熬到高三,我从慢班跳到快班,告别了混合寢室,住进了男生宿舍楼。于我而言,寢室是陌生的,同学是陌生的。在很长一段时间里,我感觉压抑与紧张,毕竟我低人一等,我是身处快班的慢班生,如果不出意外,我是去垫底的。以致对当时高三的寢室生活,都没有留下多少记忆,因为我总是最快吃好饭,最早走进教室。睡觉也是,倒头就睡,醒来就走,逗留寢室的时间少之又少。幸亏那时我对面床铺也是从慢班上来的,他叫章国芳,否则我绝对是个不跟人说话的哑巴。
但我后来发现,快班的同学也不过如此。无非是在慢班的时候我稳居前三名,而到了快班,我的成绩却起起伏伏了,好的时候考过全班第一,差的时候也就是正式高考那一次了。现在想来,如果我一直在慢班稳扎稳打,高考成绩或许会更好,因为在慢班我没有压力,那里有我学习的自信。
那时候读书分大小星期,大星期放假一天半,可以回家,小星期放假半天,自由活动。这个放假制度对我而言意义不大,因为从高二年级开始,我已经摸索出一周回家两次的办法。之所以这么做,实在是被菜逼出来的。尽管食堂里有五分钱一碗的青菜、五分钱一碗的豆腐,但我的计算结果告诉我,我没有资格享受这种生活。我的父母每周给我的零花钱,从来没有超过一块钱,他们有钱的时候给我几角,没钱的时候一分也没有。我要是每周有一块钱的零花钱,日子一定可以过得赛神仙了。
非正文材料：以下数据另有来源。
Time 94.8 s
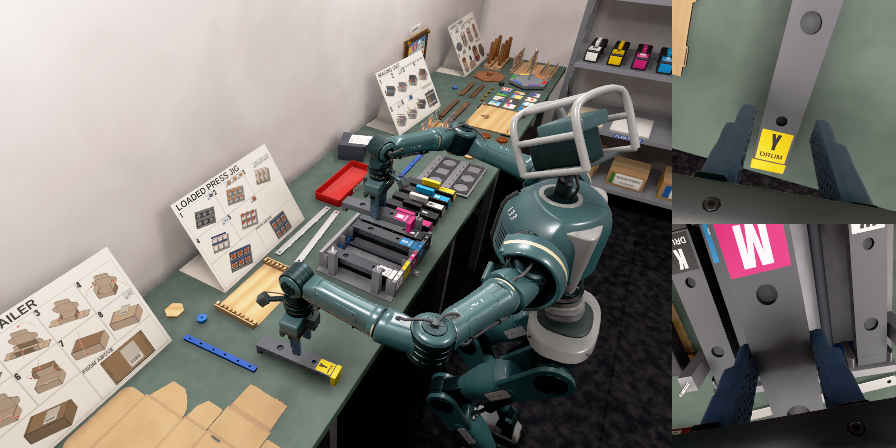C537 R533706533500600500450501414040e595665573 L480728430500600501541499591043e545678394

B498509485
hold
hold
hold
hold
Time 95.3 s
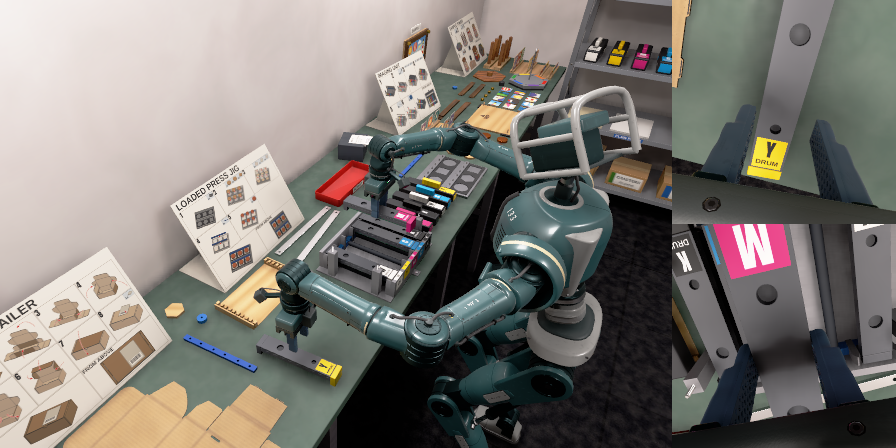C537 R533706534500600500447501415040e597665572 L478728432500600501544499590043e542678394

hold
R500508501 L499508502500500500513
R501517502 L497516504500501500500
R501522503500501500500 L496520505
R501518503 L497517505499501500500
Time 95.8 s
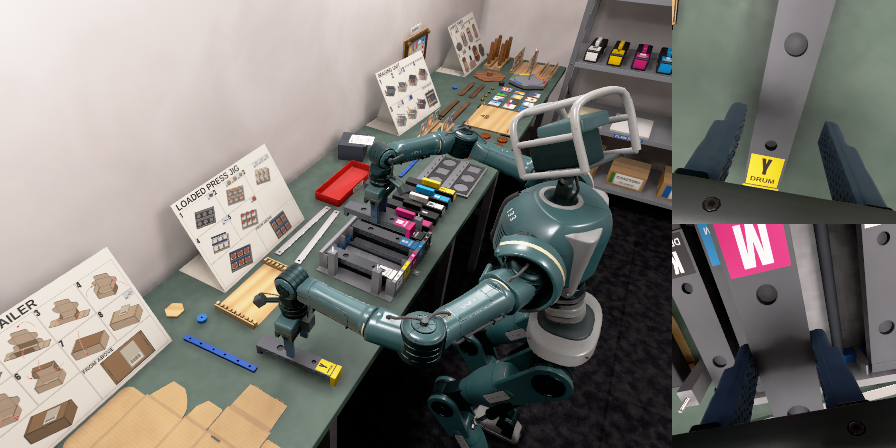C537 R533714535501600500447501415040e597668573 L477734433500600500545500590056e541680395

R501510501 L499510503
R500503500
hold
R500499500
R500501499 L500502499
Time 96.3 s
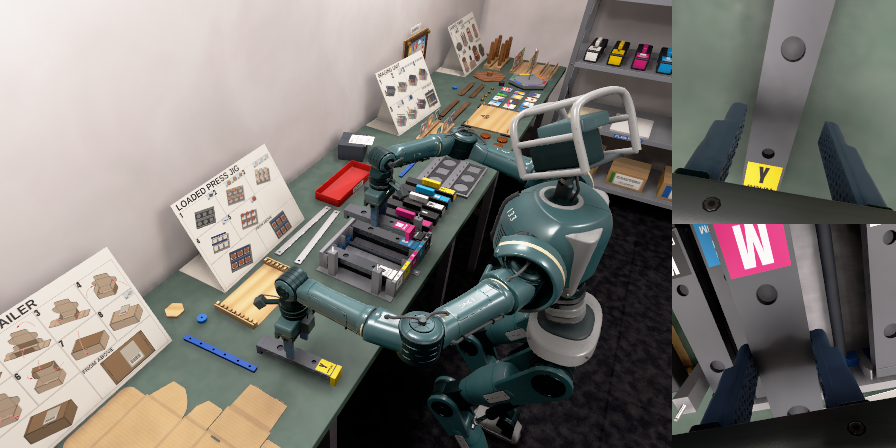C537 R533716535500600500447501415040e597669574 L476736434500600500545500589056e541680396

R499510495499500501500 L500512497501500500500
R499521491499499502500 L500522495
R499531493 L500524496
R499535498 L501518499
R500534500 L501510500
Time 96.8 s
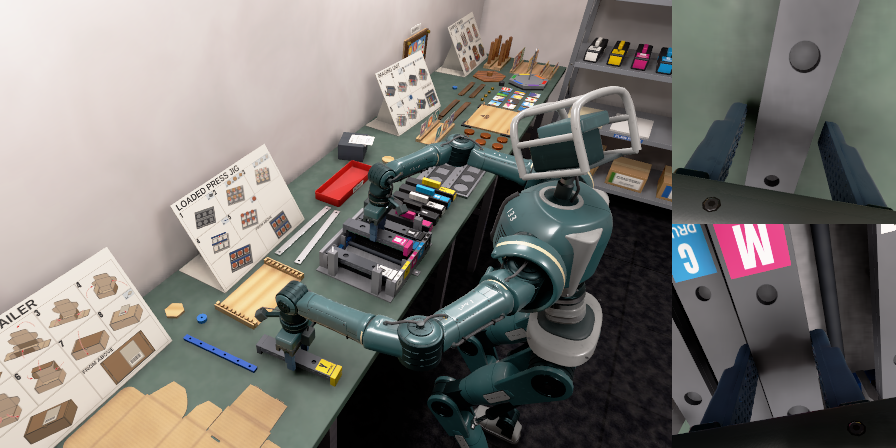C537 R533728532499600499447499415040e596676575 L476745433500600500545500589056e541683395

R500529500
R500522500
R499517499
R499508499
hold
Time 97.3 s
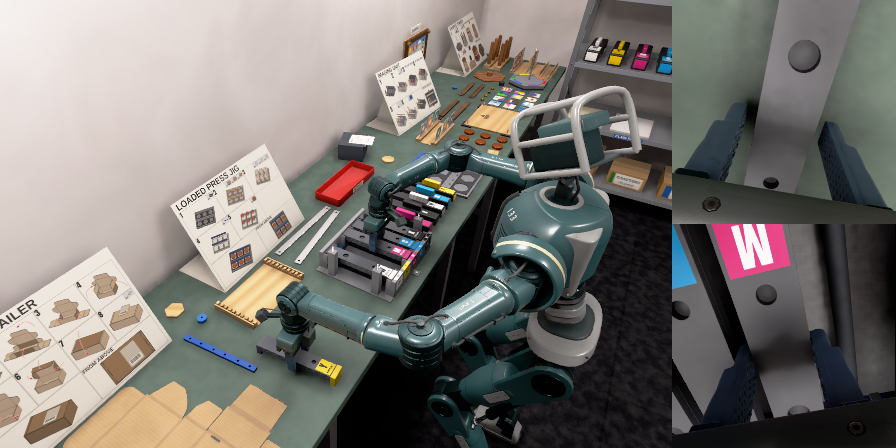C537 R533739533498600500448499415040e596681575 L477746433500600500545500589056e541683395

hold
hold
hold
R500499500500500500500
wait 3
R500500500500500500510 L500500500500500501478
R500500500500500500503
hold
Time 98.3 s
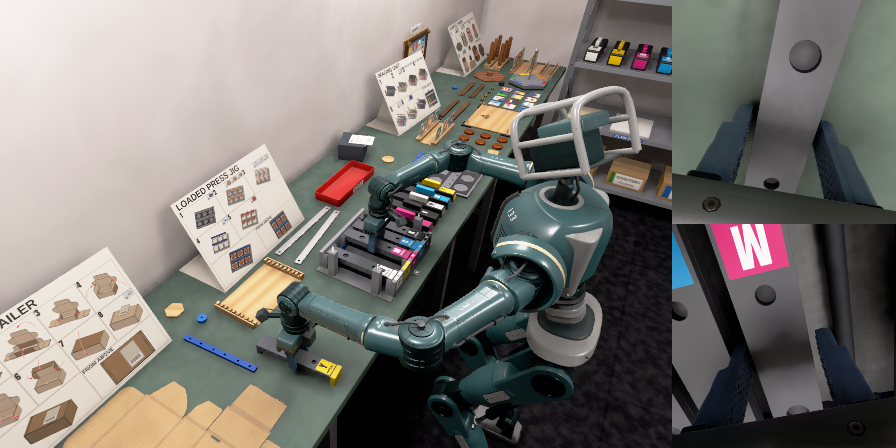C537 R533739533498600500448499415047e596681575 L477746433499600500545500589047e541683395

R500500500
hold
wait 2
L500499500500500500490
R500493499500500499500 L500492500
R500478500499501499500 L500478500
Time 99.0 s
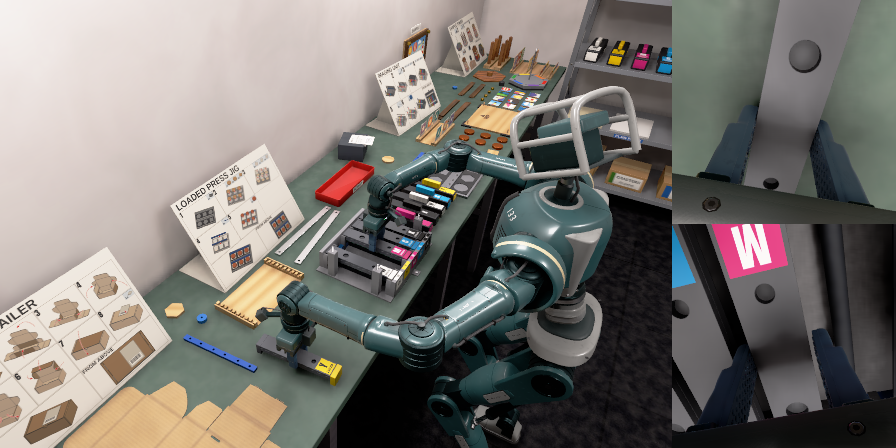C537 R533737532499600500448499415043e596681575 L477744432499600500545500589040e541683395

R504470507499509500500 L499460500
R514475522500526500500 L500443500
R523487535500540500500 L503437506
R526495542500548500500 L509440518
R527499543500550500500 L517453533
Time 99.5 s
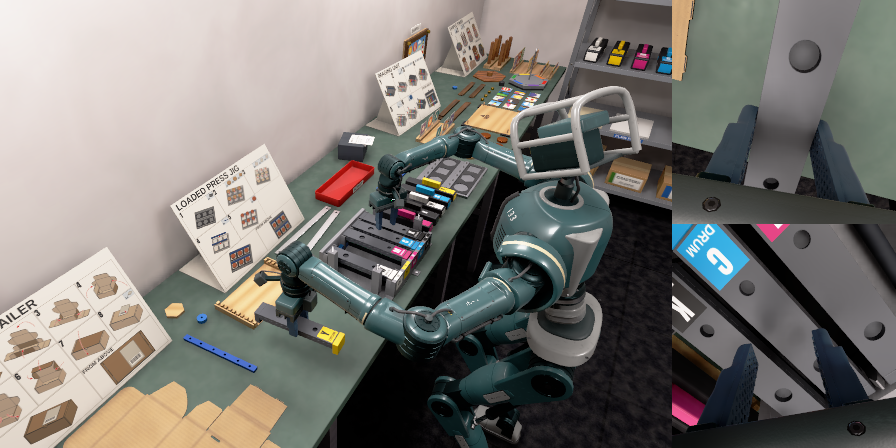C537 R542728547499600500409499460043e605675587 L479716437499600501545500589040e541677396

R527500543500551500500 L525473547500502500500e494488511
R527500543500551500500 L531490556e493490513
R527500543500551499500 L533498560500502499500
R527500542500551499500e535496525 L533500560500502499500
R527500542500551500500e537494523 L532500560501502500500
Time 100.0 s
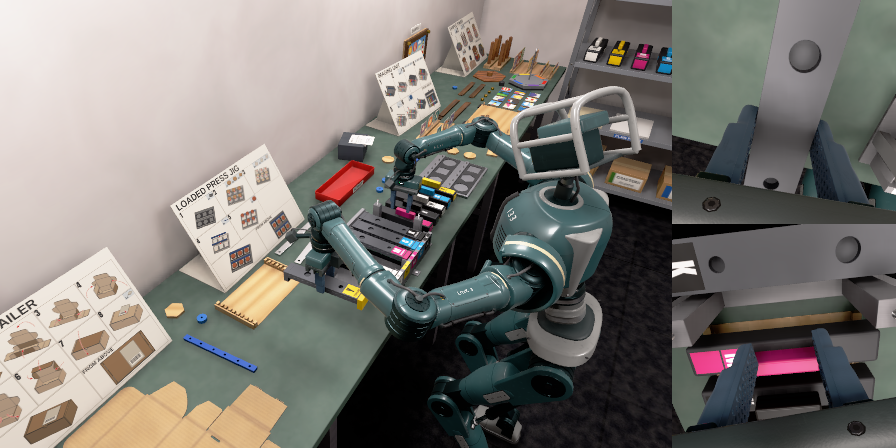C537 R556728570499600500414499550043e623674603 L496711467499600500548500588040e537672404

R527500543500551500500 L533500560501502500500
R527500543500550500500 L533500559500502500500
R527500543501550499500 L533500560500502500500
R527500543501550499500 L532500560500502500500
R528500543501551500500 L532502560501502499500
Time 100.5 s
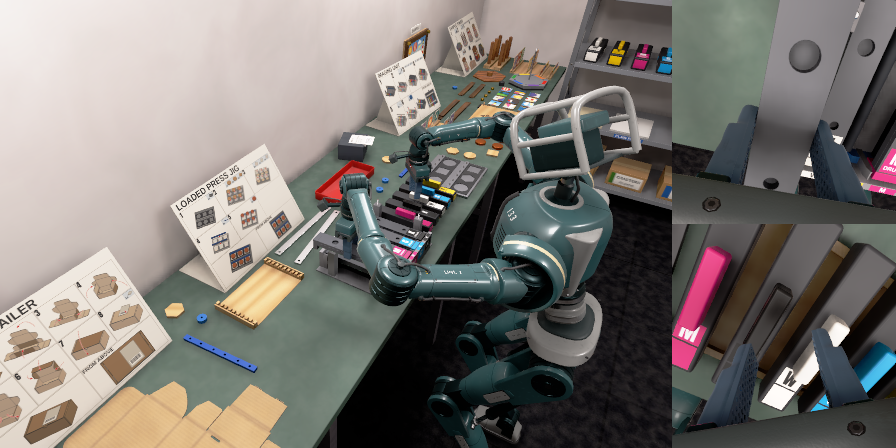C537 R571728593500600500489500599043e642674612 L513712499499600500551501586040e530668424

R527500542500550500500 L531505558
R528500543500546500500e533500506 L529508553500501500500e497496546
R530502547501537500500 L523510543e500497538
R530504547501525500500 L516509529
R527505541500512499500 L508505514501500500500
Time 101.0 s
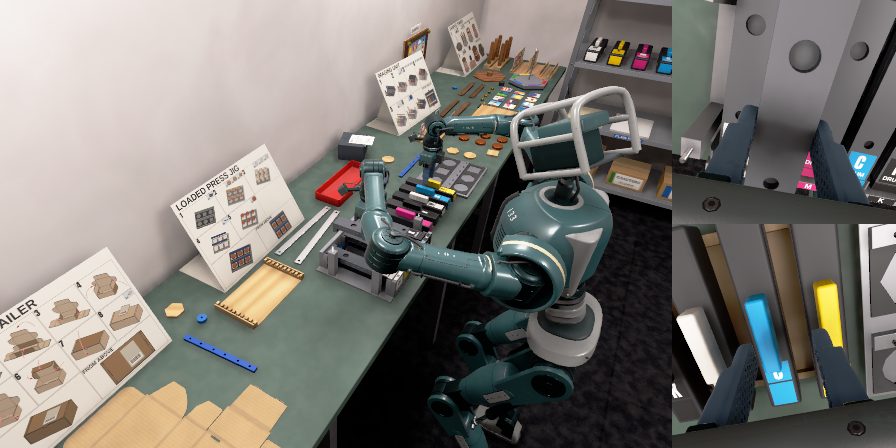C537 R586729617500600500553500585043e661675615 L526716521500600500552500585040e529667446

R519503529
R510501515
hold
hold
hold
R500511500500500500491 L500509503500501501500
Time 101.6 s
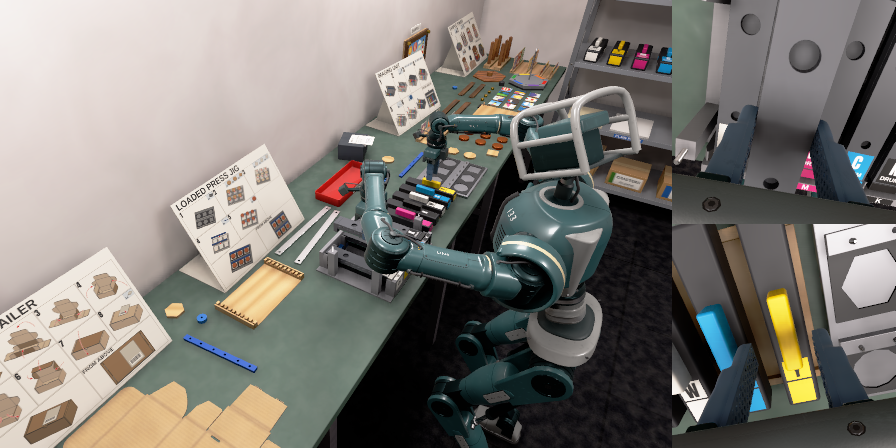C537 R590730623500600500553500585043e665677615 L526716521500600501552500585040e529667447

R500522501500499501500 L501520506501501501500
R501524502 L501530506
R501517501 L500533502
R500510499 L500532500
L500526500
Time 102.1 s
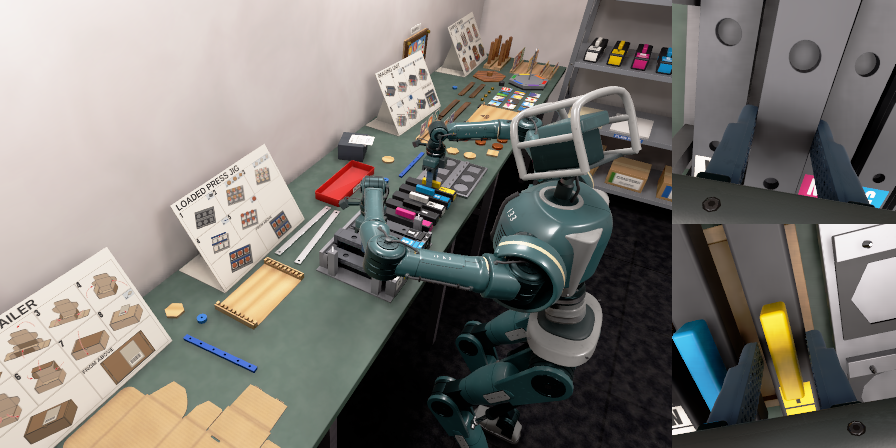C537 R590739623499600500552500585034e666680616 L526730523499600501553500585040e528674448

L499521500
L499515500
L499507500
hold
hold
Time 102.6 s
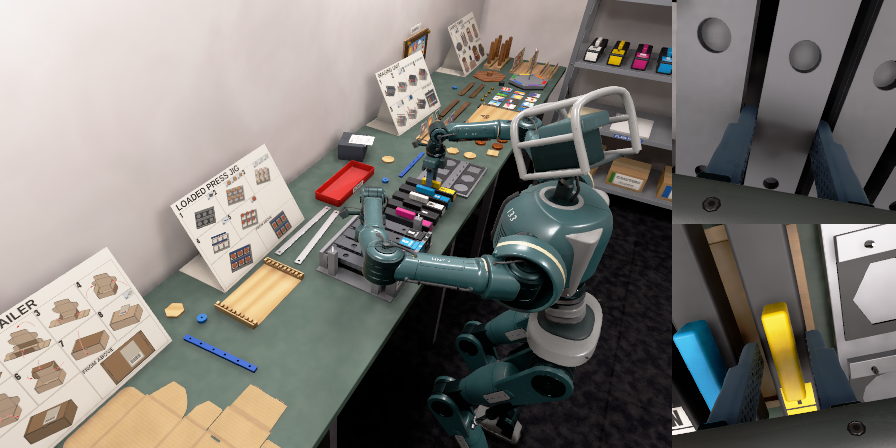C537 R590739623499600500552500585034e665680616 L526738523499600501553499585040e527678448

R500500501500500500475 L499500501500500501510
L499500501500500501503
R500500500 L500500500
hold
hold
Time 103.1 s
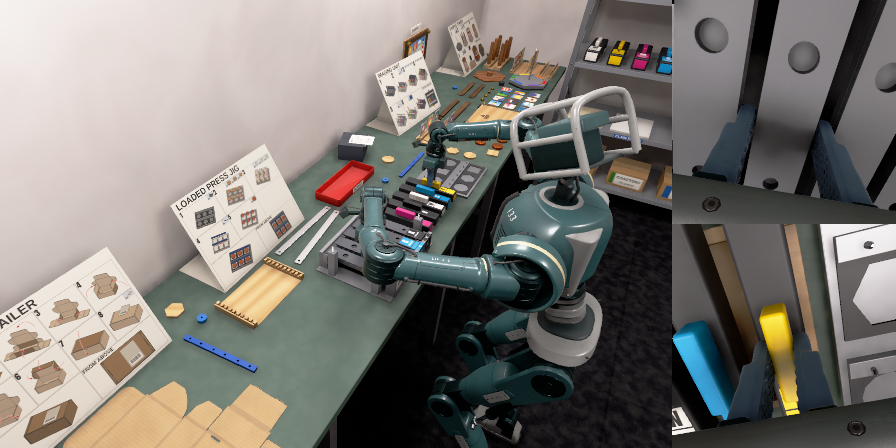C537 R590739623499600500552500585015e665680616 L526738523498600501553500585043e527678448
于是,我把一周劈成两半,周三也回家一次。回家的目的是弄点菜来,好坏不论,能凑合就行,茭白、青菜、萝卜、毛豆、咸菜等等。什么也没有的时候,就只好挖点燥毛干菜充数。每到周三下午第三节课结束,我就背起书包开溜,从学校后门直插青龙畈,沿一条逼直的机耕路,目标岙子岭,翻过岙子岭,家就在眼前。在家里吃点冷饭,装点冷菜,盛点大米,又背起书包原路返回,在夜自修开始前准时抵达教室。所以那时候,每周三傍晚,必有一个肩挎书包的有志青年,在青龙畈踽踽独行。这条道路,我美其名曰“上学的路”,但现在已经走不通了。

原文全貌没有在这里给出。